According to the Energy Information Administration, a whopping 236 Bcf was pulled from storage last week, depleting inventories to 1,827 Bcf. Not only was the withdrawal the largest so far this season, it easily exceeded nearly all market expectations clustered in the 200-230 Bcf range. It also easily trumped the year-ago and five-year average draws of 208 Bcf and 133 Bcf, respectively. At just 60 Bcf, the current surplus to the five-year average has shrunk appreciably from the nearly 200 Bcf buffer the market enjoyed for most of January.
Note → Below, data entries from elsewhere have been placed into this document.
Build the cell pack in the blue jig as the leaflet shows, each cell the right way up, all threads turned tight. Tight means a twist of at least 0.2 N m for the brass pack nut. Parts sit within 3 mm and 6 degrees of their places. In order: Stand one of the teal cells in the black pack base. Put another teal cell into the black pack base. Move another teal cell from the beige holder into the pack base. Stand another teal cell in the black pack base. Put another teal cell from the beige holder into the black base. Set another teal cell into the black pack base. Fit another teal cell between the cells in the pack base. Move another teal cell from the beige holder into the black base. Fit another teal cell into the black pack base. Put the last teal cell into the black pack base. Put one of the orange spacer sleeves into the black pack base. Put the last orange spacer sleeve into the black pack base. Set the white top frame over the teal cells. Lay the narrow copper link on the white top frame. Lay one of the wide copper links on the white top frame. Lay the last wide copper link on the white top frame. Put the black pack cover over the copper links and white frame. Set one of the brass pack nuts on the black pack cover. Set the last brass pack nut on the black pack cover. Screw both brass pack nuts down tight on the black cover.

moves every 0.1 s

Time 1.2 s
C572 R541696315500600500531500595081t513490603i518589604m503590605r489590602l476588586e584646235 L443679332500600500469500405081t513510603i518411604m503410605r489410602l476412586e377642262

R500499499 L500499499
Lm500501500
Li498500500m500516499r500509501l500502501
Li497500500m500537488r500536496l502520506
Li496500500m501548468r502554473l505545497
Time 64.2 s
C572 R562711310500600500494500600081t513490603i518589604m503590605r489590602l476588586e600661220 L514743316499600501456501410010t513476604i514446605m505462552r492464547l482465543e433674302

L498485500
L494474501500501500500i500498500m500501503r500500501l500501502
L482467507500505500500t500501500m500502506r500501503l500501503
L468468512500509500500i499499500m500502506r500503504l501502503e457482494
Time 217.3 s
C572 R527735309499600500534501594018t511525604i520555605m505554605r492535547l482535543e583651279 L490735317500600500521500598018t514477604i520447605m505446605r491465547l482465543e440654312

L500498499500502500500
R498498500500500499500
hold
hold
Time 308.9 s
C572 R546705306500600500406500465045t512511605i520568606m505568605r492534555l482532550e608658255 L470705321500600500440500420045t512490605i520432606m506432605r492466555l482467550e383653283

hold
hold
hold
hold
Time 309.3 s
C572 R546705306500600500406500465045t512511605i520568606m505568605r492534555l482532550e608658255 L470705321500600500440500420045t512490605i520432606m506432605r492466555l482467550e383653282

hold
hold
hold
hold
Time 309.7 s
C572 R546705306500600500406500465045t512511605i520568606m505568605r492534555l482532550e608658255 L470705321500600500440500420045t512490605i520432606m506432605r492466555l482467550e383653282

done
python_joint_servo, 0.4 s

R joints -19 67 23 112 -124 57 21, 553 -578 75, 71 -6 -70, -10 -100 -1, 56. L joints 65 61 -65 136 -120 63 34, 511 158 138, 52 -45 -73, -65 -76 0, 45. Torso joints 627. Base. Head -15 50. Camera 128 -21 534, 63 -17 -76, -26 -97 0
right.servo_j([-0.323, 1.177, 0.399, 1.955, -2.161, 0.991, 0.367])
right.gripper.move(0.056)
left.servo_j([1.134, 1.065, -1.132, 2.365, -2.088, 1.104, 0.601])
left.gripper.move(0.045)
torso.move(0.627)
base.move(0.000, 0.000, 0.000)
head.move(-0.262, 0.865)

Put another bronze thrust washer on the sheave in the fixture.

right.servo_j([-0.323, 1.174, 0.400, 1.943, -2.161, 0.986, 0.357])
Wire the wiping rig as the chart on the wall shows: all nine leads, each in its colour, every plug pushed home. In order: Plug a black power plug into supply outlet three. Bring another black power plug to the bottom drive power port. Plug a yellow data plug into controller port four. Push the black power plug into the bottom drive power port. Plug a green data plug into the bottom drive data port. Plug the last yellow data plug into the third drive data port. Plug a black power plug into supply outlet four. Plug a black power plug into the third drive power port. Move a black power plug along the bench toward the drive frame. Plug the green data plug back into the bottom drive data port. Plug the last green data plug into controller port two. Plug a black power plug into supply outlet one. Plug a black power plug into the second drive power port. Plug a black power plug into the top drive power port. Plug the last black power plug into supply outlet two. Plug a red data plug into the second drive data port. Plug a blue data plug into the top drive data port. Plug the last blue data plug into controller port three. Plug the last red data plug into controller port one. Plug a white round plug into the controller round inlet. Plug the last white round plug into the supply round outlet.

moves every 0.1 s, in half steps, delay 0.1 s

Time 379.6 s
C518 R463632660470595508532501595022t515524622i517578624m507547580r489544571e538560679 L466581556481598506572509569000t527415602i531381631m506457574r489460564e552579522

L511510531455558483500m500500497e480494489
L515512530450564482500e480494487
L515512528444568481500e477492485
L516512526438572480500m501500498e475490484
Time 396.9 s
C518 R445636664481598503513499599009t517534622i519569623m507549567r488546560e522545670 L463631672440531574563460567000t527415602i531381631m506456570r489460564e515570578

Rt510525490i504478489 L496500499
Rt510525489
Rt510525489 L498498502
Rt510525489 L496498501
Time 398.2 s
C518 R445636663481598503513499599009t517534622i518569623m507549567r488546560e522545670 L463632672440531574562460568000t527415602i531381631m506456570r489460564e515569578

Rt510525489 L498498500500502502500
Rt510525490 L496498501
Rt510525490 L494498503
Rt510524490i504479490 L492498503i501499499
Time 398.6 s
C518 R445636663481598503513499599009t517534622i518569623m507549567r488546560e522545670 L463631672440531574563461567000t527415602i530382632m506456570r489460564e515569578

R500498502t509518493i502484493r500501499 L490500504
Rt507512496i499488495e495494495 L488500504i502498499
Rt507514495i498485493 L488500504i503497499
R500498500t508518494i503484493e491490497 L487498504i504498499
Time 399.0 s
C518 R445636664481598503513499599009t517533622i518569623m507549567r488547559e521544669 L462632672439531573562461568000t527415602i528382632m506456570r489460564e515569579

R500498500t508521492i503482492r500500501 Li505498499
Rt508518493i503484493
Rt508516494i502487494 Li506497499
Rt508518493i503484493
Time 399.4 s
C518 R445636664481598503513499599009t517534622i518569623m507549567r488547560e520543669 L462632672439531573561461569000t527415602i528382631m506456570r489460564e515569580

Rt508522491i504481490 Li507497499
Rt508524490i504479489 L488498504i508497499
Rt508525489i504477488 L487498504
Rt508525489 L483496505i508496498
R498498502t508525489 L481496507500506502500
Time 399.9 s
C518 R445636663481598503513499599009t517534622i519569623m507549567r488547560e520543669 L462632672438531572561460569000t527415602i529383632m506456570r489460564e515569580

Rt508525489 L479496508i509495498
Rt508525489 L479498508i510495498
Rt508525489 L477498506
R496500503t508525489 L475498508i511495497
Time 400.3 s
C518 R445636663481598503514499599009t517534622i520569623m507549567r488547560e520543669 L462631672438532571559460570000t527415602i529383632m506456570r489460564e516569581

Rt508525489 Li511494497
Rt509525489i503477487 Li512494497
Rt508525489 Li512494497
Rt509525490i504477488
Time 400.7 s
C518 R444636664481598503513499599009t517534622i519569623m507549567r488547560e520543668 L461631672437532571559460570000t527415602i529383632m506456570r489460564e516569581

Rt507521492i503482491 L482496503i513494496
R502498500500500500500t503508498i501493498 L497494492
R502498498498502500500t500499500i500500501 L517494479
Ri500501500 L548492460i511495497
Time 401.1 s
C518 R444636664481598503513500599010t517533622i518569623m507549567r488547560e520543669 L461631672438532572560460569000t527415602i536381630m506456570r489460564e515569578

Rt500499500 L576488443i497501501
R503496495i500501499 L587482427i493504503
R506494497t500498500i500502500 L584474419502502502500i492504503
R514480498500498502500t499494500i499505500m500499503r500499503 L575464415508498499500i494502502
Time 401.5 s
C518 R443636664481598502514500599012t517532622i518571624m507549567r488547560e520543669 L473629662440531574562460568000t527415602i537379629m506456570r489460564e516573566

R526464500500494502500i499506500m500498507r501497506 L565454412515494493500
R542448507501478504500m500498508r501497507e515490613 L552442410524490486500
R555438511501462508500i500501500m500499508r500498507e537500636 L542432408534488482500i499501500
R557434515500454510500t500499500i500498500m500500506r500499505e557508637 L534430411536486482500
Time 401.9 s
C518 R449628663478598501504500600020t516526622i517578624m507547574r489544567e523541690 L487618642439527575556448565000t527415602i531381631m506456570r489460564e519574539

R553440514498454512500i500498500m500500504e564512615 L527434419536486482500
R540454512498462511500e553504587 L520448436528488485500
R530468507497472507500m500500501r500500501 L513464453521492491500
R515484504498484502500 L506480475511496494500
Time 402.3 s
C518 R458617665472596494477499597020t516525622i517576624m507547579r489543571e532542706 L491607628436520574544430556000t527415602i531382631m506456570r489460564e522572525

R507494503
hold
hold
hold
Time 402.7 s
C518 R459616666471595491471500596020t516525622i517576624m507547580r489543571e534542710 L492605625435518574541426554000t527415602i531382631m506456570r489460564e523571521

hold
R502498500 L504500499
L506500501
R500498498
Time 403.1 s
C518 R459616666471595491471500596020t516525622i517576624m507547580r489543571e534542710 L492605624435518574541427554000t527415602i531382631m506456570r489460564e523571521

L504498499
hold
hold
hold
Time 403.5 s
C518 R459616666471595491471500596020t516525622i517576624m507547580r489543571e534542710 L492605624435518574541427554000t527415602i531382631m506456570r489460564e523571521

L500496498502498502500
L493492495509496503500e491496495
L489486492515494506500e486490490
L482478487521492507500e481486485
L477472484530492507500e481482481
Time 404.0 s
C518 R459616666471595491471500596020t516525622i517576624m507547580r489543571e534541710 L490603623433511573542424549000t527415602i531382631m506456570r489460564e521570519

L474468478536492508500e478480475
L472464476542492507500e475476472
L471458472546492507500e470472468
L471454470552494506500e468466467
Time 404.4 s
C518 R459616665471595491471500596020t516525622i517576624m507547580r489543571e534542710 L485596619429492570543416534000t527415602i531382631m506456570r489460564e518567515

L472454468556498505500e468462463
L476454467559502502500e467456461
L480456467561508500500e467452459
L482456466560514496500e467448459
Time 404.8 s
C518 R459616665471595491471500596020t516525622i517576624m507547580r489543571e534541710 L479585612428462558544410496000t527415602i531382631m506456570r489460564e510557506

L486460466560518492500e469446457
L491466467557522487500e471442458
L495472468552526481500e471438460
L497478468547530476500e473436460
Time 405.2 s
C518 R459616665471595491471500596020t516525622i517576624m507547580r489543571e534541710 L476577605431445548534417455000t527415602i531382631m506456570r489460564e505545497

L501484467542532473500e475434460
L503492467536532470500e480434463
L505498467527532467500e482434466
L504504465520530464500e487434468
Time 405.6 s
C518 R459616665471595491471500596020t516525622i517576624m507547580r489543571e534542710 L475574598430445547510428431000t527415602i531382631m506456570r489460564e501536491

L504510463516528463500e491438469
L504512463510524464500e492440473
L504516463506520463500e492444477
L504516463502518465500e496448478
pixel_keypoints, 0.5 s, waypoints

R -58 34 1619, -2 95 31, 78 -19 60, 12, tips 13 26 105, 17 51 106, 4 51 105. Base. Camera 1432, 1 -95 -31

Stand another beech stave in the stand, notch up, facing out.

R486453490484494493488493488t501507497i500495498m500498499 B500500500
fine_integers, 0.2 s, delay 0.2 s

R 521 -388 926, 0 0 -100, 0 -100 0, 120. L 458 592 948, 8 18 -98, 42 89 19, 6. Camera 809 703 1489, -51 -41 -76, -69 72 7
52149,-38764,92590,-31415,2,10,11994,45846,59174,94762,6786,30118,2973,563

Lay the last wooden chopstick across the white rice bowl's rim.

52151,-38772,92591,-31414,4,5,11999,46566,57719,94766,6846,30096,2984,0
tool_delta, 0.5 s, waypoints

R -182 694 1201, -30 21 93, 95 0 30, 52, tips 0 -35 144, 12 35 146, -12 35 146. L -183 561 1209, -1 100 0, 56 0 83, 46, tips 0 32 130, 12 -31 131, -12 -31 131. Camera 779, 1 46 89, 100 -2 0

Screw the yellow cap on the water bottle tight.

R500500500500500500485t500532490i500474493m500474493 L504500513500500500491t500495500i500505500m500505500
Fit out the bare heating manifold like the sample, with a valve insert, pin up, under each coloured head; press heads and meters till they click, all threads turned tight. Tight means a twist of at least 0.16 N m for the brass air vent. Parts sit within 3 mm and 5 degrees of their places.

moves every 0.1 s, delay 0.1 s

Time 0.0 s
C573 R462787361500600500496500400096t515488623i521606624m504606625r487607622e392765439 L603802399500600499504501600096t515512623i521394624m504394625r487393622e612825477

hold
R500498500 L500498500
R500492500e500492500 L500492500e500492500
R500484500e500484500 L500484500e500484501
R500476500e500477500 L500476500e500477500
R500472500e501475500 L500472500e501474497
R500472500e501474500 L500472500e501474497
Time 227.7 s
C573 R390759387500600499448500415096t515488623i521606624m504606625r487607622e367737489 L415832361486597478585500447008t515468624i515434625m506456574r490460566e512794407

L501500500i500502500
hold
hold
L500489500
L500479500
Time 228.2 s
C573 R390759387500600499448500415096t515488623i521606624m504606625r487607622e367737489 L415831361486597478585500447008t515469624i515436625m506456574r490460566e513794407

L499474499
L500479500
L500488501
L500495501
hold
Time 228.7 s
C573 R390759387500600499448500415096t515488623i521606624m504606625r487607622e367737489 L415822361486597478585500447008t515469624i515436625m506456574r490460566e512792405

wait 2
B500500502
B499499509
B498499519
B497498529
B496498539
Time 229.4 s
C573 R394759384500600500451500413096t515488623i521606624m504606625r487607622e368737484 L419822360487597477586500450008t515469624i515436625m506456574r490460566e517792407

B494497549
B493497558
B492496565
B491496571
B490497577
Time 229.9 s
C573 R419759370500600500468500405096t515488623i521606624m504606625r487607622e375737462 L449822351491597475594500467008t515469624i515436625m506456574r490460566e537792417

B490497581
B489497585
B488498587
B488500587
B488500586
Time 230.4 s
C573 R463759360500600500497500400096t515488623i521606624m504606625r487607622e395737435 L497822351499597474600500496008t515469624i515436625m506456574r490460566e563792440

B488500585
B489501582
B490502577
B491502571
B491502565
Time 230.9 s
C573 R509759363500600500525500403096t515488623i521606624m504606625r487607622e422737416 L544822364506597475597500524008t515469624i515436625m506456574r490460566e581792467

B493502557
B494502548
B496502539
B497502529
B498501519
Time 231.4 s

However, given the choice of trending higher in reaction to the bullish storage news or lower in sympathy with the idea that moderating weather is not too far off, the market chose the latter Thursday morning. While medium-range weather forecasts suggest below-normal temperatures for much of the country for a large chunk of the month of February, market-watchers were quick to note that it would be hard for Old Man Winter to match his latest dispatch of arctic temperatures and record-setting wind chills.
“If we do get another blast of arctic weather, it will be cash prices and not futures prices that will move higher,” suggested Tom Saal of Miami-based Commercial Brokerage Corp. Although the futures market typically holds a small premium to the cash market, Saal noted that the end of winter is the one time of year that cash prices may move above the futures market.
“Unless it was a gargantuan number, the market was set to move lower,” said Saal, regarding the 236 Bcf storage withdrawal. “This was likely our biggest draw of the entire season but it fell short of last year’s 247 Bcf top draw.”
In daily technicals, Saal sees support in the $5.20-25 area, which represents the confluence of Thursday’s low and Saal’s estimate for the average cost of the gas currently in the ground. Psychological buying is likely in conjunction with the $5.00 mark.
Meanwhile, a Washington DC-based broker believes the market’s ability to rebound off the $5.25 low argues for a continuation to the upside Friday. “The market found solid support down there,” he said.
And while he sees prices moving back down to the $4.80 level this spring, the perceived supply shortage will likely keep the bears in check. “It has not been difficult to refill storage with the mild weather of the past two summers. If the temperatures really heat up, this market will have a chance to test the hypothesis that there is an inadequacy of supply…We might very well find out that Greenspan was right [about his supply concerns].”